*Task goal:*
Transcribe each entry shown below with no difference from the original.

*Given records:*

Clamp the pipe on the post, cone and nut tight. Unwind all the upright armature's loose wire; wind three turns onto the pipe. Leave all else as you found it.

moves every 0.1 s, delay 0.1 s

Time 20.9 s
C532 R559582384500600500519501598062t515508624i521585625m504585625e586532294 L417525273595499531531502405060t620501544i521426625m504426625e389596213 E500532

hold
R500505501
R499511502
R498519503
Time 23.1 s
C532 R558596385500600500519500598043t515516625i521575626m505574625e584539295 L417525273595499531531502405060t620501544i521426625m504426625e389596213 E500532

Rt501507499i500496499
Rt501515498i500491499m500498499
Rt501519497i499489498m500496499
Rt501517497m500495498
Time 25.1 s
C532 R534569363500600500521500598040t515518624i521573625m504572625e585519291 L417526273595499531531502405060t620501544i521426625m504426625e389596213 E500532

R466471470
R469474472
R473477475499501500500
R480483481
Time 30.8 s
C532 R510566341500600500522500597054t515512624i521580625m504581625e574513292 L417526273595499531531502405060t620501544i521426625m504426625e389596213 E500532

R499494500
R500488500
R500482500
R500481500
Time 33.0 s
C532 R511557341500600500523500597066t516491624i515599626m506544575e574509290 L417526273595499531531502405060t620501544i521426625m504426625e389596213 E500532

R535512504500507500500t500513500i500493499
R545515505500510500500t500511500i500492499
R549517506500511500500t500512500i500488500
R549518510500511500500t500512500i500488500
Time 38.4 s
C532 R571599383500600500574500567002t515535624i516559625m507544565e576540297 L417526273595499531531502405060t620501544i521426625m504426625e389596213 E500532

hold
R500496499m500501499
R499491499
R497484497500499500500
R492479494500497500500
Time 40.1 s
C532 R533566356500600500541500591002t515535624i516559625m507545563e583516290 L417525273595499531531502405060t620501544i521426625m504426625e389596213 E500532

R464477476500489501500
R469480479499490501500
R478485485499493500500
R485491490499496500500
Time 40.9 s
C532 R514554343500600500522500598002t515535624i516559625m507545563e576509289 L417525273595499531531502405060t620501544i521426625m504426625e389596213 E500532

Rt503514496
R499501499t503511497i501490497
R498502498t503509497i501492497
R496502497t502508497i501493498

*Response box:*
Clamp the pipe on the post, cone and nut tight. Unwind all the upright armature's loose wire; wind three turns onto the pipe. Leave all else as you found it.

moves every 0.1 s, delay 0.1 s

Time 20.9 s
C532 R559582384500600500519501598062t515508624i521585625m504585625e586532294 L417525273595499531531502405060t620501544i521426625m504426625e389596213 E500532

hold
R500505501
R499511502
R498519503
Time 23.1 s
C532 R558596385500600500519500598043t515516625i521575626m505574625e584539295 L417525273595499531531502405060t620501544i521426625m504426625e389596213 E500532

Rt501507499i500496499
Rt501515498i500491499m500498499
Rt501519497i499489498m500496499
Rt501517497m500495498
Time 25.1 s
C532 R534569363500600500521500598040t515518624i521573625m504572625e585519291 L417526273595499531531502405060t620501544i521426625m504426625e389596213 E500532

R466471470
R469474472
R473477475499501500500
R480483481
Time 30.8 s
C532 R510566341500600500522500597054t515512624i521580625m504581625e574513292 L417526273595499531531502405060t620501544i521426625m504426625e389596213 E500532

R499494500
R500488500
R500482500
R500481500
Time 33.0 s
C532 R511557341500600500523500597066t516491624i515599626m506544575e574509290 L417526273595499531531502405060t620501544i521426625m504426625e389596213 E500532

R535512504500507500500t500513500i500493499
R545515505500510500500t500511500i500492499
R549517506500511500500t500512500i500488500
R549518510500511500500t500512500i500488500
Time 38.4 s
C532 R571599383500600500574500567002t515535624i516559625m507544565e576540297 L417526273595499531531502405060t620501544i521426625m504426625e389596213 E500532

hold
R500496499m500501499
R499491499
R497484497500499500500
R492479494500497500500
Time 40.1 s
C532 R533566356500600500541500591002t515535624i516559625m507545563e583516290 L417525273595499531531502405060t620501544i521426625m504426625e389596213 E500532

R464477476500489501500
R469480479499490501500
R478485485499493500500
R485491490499496500500
Time 40.9 s
C532 R514554343500600500522500598002t515535624i516559625m507545563e576509289 L417525273595499531531502405060t620501544i521426625m504426625e389596213 E500532

Rt503514496
R499501499t503511497i501490497
R498502498t503509497i501492497
R496502497t502508497i501493498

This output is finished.